The subject matter herein generally relates to a display apparatus and a backlight driving module.
A display apparatus includes a backlight module, a driving module, and a power circuit. The driving module receives an external pulse width modulating (PWM) signal and transmits the signal to the power circuit. The power circuit outputs a working current for driving the backlight module based on the PWM signal. The driving module calculates a working cycle of the PWM signal and adjusts the PWM signal to be in a high frequency range with the constant calculated working cycle of the PWM signal to avoid audio noise being generated in the driving process and for the backlight module to remain at a predetermined brightness. Based on the calculating process, the backlight module may be lit after a certain time.
Implementations of the present technology will now be described, by way of example only, with reference to the attached figures.
It will be appreciated that for simplicity and clarity of illustration, where appropriate, reference numerals have been repeated among the different figures to indicate corresponding or analogous elements. In addition, numerous specific details are set forth in order to provide a thorough understanding of the embodiments described herein. However, it will be understood by those of ordinary skill in the art that the embodiments described herein can be practiced without these specific details. In other instances, methods, procedures, and components have not been described in detail so as not to obscure the related relevant feature being described. The drawings are not necessarily to scale and the proportions of certain parts may be exaggerated to better illustrate details and features. The description is not to be considered as limiting the scope of the embodiments described herein.
The term “comprising” means “including, but not necessarily limited to”; it specifically indicates open-ended inclusion or membership in a so-described combination, group, series and the like.
The present disclosure is described in relation to a display apparatus for preventing damage to a driving circuit.
The receiving module 10 receives a pulse width modulating (PWM) signal from an external component. In at least one embodiment, the PWM signal is combined by a first level signal and a second level signal in turn. The first level voltage is logic high voltage level and the second level voltage is logic low voltage level. A frequency of the PWM signal is between 100 Hz-20 kHz. The receiving module 10 receives the PWM signal from a sequence controlling chip.
The processing module 20 connects between the receiving module 10 and the selecting module 40. The processing module 20 can be configured to process the PWM signal in a predetermined time duration. The processing module 20 adjusts the PWM signal, and simultaneously outputs the adjusted signal and a selecting signal to the selecting module 40 after the predetermined time duration. The processing module 20 includes an operating unit 21, a PWM generating unit 23, and a timing unit 25.
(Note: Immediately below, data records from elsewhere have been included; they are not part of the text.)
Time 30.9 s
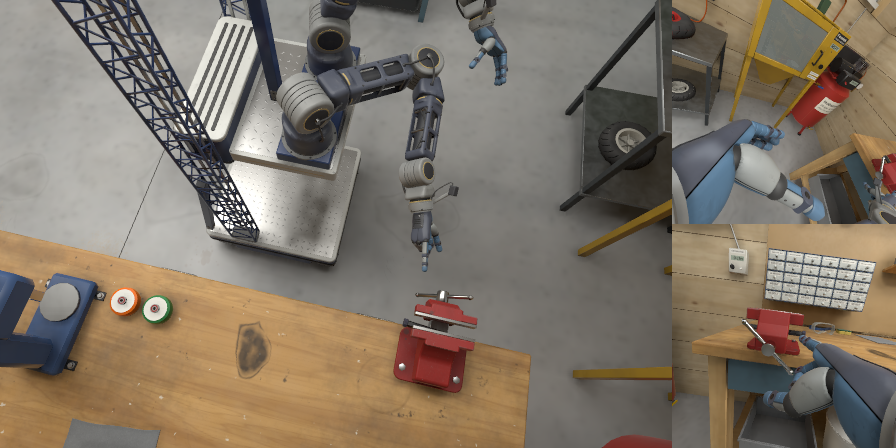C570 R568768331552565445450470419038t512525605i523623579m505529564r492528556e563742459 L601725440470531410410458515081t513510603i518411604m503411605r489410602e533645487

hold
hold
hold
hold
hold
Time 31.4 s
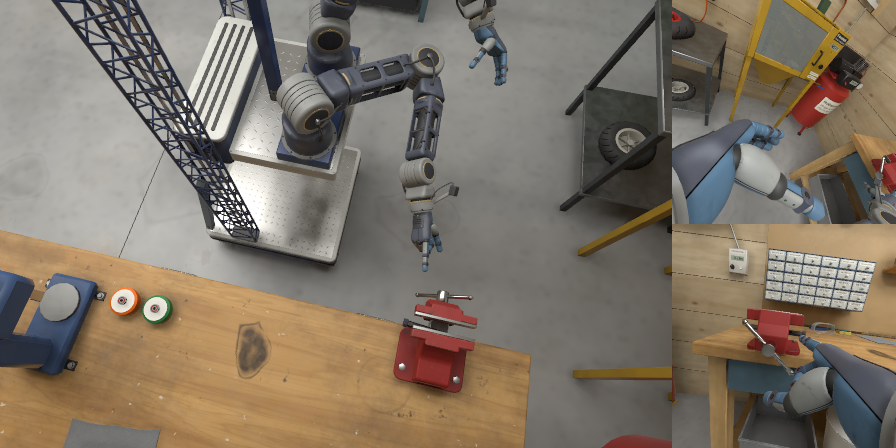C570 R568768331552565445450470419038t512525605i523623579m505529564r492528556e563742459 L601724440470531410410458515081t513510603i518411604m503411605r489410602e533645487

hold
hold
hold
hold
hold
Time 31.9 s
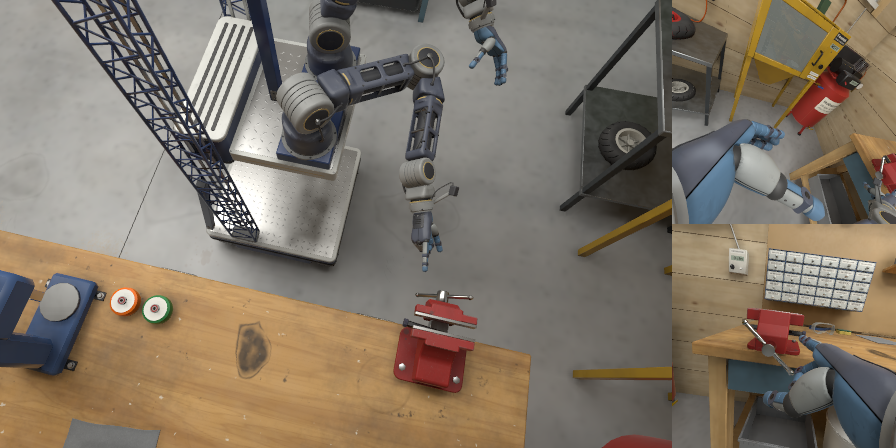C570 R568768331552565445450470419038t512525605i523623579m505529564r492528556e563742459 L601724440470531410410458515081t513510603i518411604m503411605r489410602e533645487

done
The operating unit 21 connects the receiving module 10 and the PWM generating unit 23. The operating module 21 calculates a working cycle of the PWM signal in a first time duration, and outputs the calculated working cycle to the PWM generating unit 23.
The PWM generating unit 23 connects with the operating unit 21, the timing unit 25, and the selecting module 40. The PWM generating unit 23 outputs a timing signal to the timing unit 25 when receiving the calculated working cycle, and adjusts the PWM signal to form the adjusted signal with the calculated working cycle to the selecting module 40. In at least one embodiment, the adjusted signal is a PWM signal. A frequency of the adjusted signal is greater than the frequency of the PWM signal. In one example, and the frequency of the adjusted signal is beyond 20 kHz.
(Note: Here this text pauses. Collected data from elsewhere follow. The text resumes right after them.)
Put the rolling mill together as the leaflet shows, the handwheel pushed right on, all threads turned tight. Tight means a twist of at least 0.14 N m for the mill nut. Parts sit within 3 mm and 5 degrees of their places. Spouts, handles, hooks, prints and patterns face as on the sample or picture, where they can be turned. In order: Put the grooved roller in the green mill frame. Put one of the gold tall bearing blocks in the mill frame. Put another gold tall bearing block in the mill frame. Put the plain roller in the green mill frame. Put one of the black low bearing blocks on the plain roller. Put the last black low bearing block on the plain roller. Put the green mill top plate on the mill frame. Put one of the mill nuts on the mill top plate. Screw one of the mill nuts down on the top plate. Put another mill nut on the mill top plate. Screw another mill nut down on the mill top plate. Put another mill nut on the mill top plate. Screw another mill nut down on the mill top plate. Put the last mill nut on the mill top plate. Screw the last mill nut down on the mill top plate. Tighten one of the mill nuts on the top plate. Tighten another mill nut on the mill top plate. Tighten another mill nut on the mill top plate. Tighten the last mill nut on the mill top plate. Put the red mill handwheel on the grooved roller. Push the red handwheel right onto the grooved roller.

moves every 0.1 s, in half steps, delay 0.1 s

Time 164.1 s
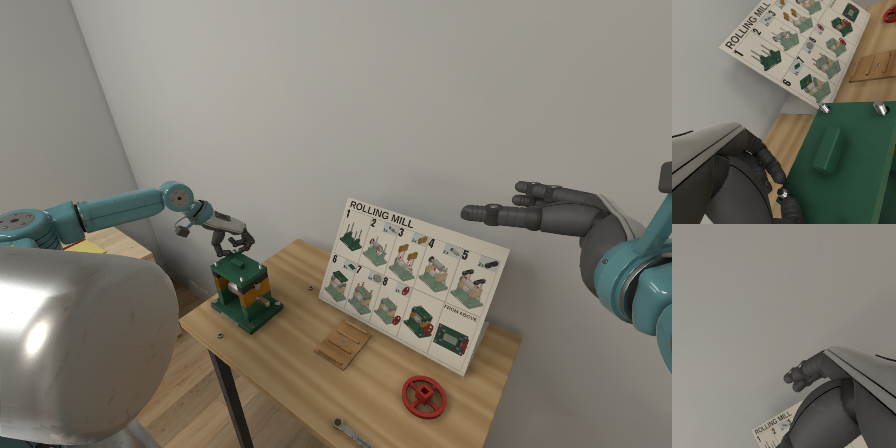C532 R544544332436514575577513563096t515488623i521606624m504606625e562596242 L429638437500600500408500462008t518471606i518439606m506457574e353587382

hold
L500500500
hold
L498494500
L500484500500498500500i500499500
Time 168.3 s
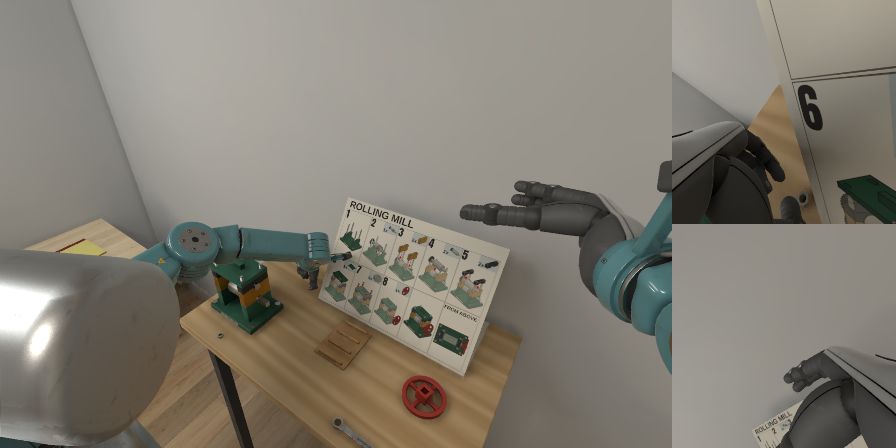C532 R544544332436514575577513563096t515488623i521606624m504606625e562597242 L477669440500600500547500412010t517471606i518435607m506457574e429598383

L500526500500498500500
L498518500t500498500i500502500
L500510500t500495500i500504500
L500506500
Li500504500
The timing unit 25 is connected to the receiving module 10, the PWM generating unit 23, and the selecting module 40. The timing unit 25 receives the PWM signal, and times a waiting duration in response to the timing signal output by the PWM generating unit 23. The timing unit 25 further generates a selecting signal to the selecting module 40 when the waiting duration exceeds a second time duration. The second time duration is a switching time of the first level signal of the received PWM signal from the receiving module 102 firstly switched into the second level signal when the timing signal is received. In at least one embodiment, the timing unit 25 is a counter.
The selecting module 40 connects with the receiving module 10, the timing unit 25, the PWM generating unit 23, and the power circuit 60. The selecting module 40 receives PWM signal from the receiving module 10, a selecting signal from the timing unit 25, and the adjusted signal from the PWM generating unit 23. When only receiving the PWM signal from the receiving module 10, the selecting module 40 outputs the unadjusted PWM signal to the power circuit 60. When simultaneously receiving the PWM signal from the receiving module 10, the adjusted signal from the PWM generating unit 23, and the selecting signal from the timing unit 25, the selecting module can be further configured to output the adjusted signal to the power circuit 60. In at least one embodiment, the predetermined time duration is a sum of the first time duration and the second time duration. The working cycle of the unadjusted PWM signal and the adjusted PWM signal are the same. The selecting module 40 is a multiplexer.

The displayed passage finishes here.